BADEN-BADEN (dpa-AFX) - Autobesitzer in Deutschland müssen für ihre Kfz-Versicherung laut der Hannover Rück 2025 noch tiefer in die Tasche greifen. Die hiesigen Kfz-Versicherer müssten die Prämien erneut deutlich anheben, erklärte der scheidende Deutschlandchef des weltweit drittgrößten Rückversicherers, Michael Pickel, am Montag beim jährlichen Branchentreffen in Baden-Baden. Dennoch stehen den deutschen Kfz-Versicherern weitere Verlustjahre bevor. Denn Ersatzteile und Reparaturen verteuern sich ebenfalls deutlich.
Im kommenden Jahr müssten deutsche Autobesitzer für ihre Kfz-Haftpflicht und Teilkasko im Schnitt acht Prozent mehr bezahlen als zuletzt, schätzt Pickel. Die Vollkasko-Versicherung werde sich im Mittel voraussichtlich um etwa zwölf Prozent verteuern.
Das Vergleichsportal Verivox hatte Versicherungswechslern Ende September sogar noch deutlichere Preiserhöhungen vorausgesagt: Die Angebote lagen demnach 21 Prozent höher als ein Jahr zuvor. Die Hannover Rück betrachtet hingegen auch die Konditionen für Autobesitzer, die ihrem Versicherer treu bleiben. Außerdem rechnet sie steigende Schadenfreiheitsrabatte mit ein. Als größter Kfz-Rückversicherer für Deutschland hat die Hannover Rück einen guten Einblick in die Preisgestaltung von Erstversicherern wie Huk Coburg und Allianz .
Trotz der Preiserhöhungen dürften die Prämieneinnahmen der Branche ein weiteres Mal nicht ausreichen, um die Aufwendungen für Schäden, Verwaltung und Vertrieb zu decken. Schon im vergangenen Jahr hatten die deutschen Kfz-Versicherer einen versicherungstechnischen Verlust von 3,4 Milliarden Euro verbucht.

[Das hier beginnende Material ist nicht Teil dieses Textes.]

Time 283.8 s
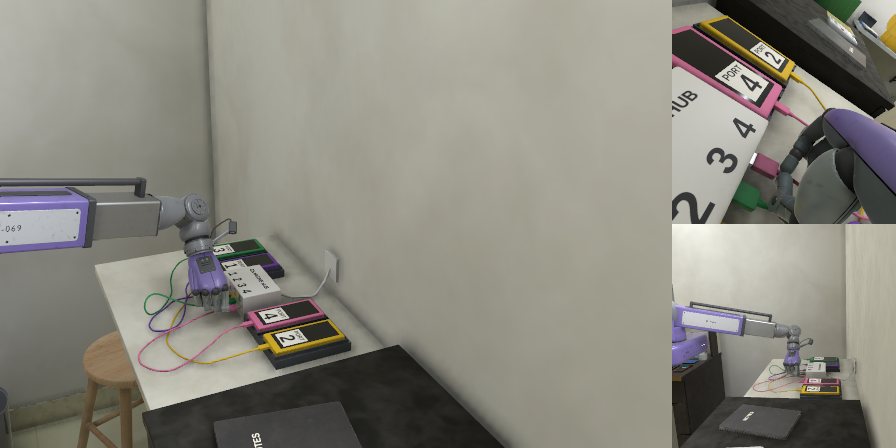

Im laufenden Jahr dürfte dieses Minus nach Einschätzung der Hannover Rück auf etwa 2,3 Milliarden Euro schrumpfen. Für 2025 erwartet der Rückversicherer für die Branche ein Minus von noch 1,6 Milliarden.

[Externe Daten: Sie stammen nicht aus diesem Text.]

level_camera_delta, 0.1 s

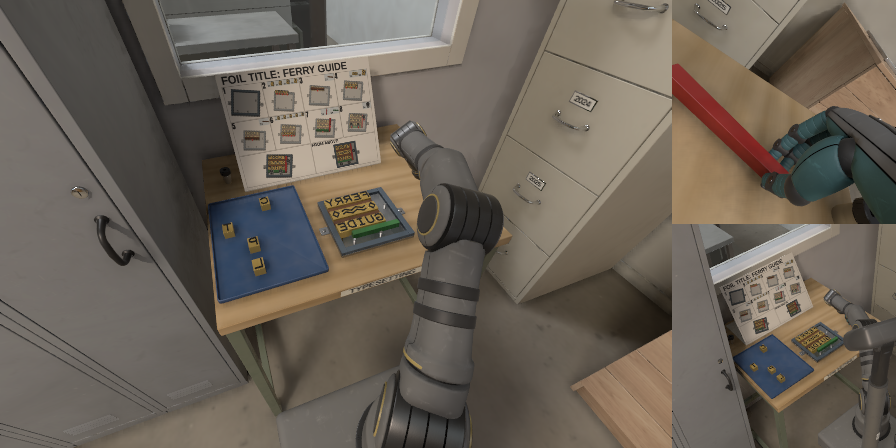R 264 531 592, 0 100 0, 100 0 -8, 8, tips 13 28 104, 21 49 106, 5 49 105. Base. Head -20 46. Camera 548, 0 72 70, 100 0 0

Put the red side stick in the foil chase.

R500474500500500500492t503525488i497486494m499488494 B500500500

"Die Erstversicherer werden in den kommenden Jahren nicht um weitere deutliche Preisanhebungen in der Kfz-Versicherung herumkommen", sagte Pickel. Nur so könnten sie ihr Kraftfahrtgeschäft aus der Verlustzone bringen. Auch der deutsche Branchenverband GDV geht für 2024 von einem Verlust von etwa zwei Milliarden Euro aus.

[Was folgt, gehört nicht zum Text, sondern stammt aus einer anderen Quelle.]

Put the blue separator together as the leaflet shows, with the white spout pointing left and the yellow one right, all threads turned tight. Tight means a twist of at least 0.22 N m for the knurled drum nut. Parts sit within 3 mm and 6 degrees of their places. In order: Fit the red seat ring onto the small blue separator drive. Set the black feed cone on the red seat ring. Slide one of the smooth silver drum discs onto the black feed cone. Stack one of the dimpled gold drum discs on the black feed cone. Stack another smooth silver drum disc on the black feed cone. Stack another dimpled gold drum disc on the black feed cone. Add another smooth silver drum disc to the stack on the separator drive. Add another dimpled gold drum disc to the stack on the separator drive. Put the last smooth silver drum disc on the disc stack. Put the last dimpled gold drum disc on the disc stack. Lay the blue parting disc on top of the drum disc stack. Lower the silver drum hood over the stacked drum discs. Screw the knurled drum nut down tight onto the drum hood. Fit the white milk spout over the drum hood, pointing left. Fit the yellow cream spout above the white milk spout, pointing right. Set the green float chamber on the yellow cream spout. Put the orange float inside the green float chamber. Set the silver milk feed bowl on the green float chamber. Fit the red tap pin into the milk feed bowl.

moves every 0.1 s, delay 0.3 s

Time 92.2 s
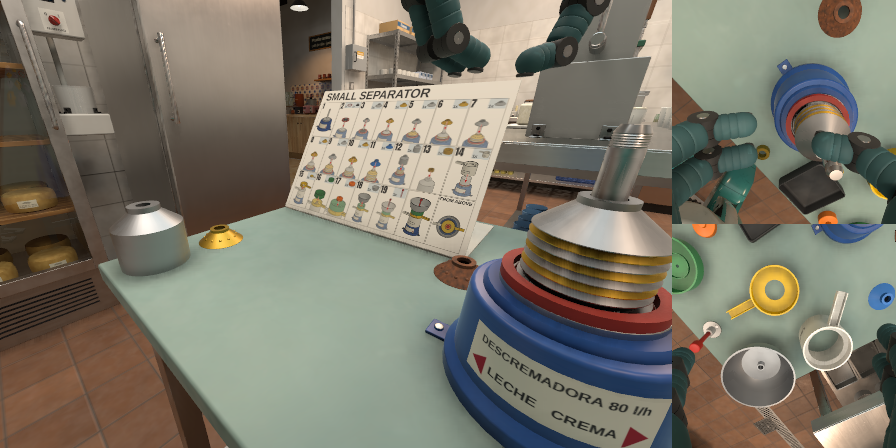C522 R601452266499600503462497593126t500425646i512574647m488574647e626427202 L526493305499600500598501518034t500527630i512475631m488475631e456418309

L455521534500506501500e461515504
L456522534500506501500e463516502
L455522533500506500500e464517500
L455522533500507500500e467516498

In Baden-Baden mahnte auch der weltgrößte Rückversicherer Munich Re die Erstversicherer, von ihren Kunden "angemessene" - sprich höhere Prämien - zu verlangen. Speziell in der deutschen Kfz-Versicherung brauche es eine längere Phase der Verbesserung, bis sich die Munich Re in diesem Geschäft stärker engagiere, erklärte Vorstandsmitglied Clarisse Kopff.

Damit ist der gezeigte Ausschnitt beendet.